Here's another boring food post I don't normally eat breakfast. Maybe a
toasted english muffin or a couple of slices of PB toast. This morning I
wanted something more. So I made a 2 egg omelet filled with grated sharp
cheddar and crumbled bacon.

Here's a bran-muffin recipe I really like. I got this recipe over 20 years
ago off a box of Hodgson Mill unprocessed wheat bran (miller's bran). The
great thing about this is you can mix the batter and store it (tightly
covered) in the fridge up to 4 weeks. Bake as many or as few muffins as you
like, whenever you like. (I used to bake 2 of them while getting dressed to
go to work.)

Oven-ready Bran Muffins

3 c. (Hodgson Mill) unprocessed wheat bran
1 c. boiling water
1 c. brown sugar
1/2 c. butter, softened
2-1/2 c. unbleached white flour
2 tsp. baking soda
1 tsp. salt
2 eggs, beaten
2 c. buttermilk*

Mix 1 cup wheat bran with 1 cup boiling water. Stir and let water absorb
into bran. In a separate bowl cream sugar and butter.

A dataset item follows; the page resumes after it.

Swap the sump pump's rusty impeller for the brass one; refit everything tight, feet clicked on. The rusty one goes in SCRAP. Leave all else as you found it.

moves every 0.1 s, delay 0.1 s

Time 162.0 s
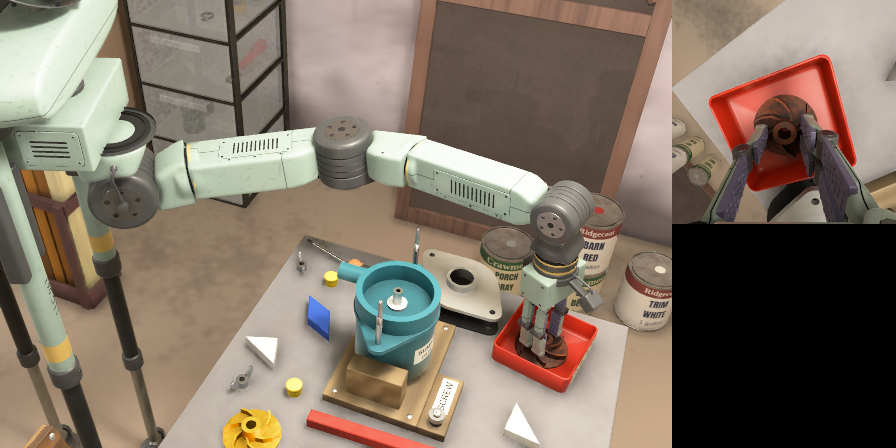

Meanwhile, measure
and combine flour, baking soda and salt. Combine the moistened bran with
beaten eggs, then the remaining 2 cups of bran, buttermilk, blended
sugar-butter mixture and flour, soda and salt mixture. Stir until well
blended.

Place in the refrigerator for future use, or bake at once. When preparing
to bake, preheat oven to 400F. Stir batter well and spoon into lightly
greased muffin tins or into muffin tins lined with "cupcake" liners. Bake
15 minutes. Store mixture in an airtight container in the refrigerator for
2-4 weeks. Yield: 2 dozen muffins.

*If you don't have buttermilk you can make a reasonable facsimile by adding
1 Tbs. white vinegar per cup of milk. It even works with non-fat milk. Let
it sit for a few minutes, stir well and use as you would the buttermilk.